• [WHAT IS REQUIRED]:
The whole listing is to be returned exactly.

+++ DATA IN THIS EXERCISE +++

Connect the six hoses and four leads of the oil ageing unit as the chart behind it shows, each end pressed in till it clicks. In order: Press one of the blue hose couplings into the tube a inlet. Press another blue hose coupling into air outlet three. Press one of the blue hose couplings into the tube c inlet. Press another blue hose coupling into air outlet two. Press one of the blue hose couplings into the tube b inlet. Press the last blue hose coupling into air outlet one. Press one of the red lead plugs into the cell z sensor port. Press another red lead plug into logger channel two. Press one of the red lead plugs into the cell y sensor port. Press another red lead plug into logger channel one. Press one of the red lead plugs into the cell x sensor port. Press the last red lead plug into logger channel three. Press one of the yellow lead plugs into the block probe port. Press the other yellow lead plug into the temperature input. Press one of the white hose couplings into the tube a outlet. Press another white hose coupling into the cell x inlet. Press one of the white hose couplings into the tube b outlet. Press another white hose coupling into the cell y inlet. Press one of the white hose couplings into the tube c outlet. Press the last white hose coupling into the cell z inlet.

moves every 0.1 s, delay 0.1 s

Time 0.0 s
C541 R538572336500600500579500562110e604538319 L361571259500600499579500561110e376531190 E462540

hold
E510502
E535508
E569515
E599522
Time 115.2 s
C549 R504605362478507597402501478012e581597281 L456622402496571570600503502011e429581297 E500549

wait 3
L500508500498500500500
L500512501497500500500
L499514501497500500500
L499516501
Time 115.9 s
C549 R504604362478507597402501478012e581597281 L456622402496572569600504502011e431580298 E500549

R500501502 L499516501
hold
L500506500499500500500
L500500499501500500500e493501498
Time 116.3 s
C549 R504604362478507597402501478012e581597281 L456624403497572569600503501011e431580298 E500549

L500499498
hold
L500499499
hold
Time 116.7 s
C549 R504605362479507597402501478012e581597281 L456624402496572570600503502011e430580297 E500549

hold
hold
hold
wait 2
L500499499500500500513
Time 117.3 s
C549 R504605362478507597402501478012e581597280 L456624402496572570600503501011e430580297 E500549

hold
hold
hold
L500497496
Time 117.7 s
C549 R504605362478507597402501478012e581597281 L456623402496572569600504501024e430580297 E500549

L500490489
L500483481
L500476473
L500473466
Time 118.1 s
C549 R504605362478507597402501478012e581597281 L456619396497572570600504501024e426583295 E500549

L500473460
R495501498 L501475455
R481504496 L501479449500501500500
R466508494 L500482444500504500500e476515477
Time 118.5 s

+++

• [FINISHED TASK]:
Connect the six hoses and four leads of the oil ageing unit as the chart behind it shows, each end pressed in till it clicks. In order: Press one of the blue hose couplings into the tube a inlet. Press another blue hose coupling into air outlet three. Press one of the blue hose couplings into the tube c inlet. Press another blue hose coupling into air outlet two. Press one of the blue hose couplings into the tube b inlet. Press the last blue hose coupling into air outlet one. Press one of the red lead plugs into the cell z sensor port. Press another red lead plug into logger channel two. Press one of the red lead plugs into the cell y sensor port. Press another red lead plug into logger channel one. Press one of the red lead plugs into the cell x sensor port. Press the last red lead plug into logger channel three. Press one of the yellow lead plugs into the block probe port. Press the other yellow lead plug into the temperature input. Press one of the white hose couplings into the tube a outlet. Press another white hose coupling into the cell x inlet. Press one of the white hose couplings into the tube b outlet. Press another white hose coupling into the cell y inlet. Press one of the white hose couplings into the tube c outlet. Press the last white hose coupling into the cell z inlet.

moves every 0.1 s, delay 0.1 s

Time 0.0 s
C541 R538572336500600500579500562110e604538319 L361571259500600499579500561110e376531190 E462540

hold
E510502
E535508
E569515
E599522
Time 115.2 s
C549 R504605362478507597402501478012e581597281 L456622402496571570600503502011e429581297 E500549

wait 3
L500508500498500500500
L500512501497500500500
L499514501497500500500
L499516501
Time 115.9 s
C549 R504604362478507597402501478012e581597281 L456622402496572569600504502011e431580298 E500549

R500501502 L499516501
hold
L500506500499500500500
L500500499501500500500e493501498
Time 116.3 s
C549 R504604362478507597402501478012e581597281 L456624403497572569600503501011e431580298 E500549

L500499498
hold
L500499499
hold
Time 116.7 s
C549 R504605362479507597402501478012e581597281 L456624402496572570600503502011e430580297 E500549

hold
hold
hold
wait 2
L500499499500500500513
Time 117.3 s
C549 R504605362478507597402501478012e581597280 L456624402496572570600503501011e430580297 E500549

hold
hold
hold
L500497496
Time 117.7 s
C549 R504605362478507597402501478012e581597281 L456623402496572569600504501024e430580297 E500549

L500490489
L500483481
L500476473
L500473466
Time 118.1 s
C549 R504605362478507597402501478012e581597281 L456619396497572570600504501024e426583295 E500549

L500473460
R495501498 L501475455
R481504496 L501479449500501500500
R466508494 L500482444500504500500e476515477
Time 118.5 s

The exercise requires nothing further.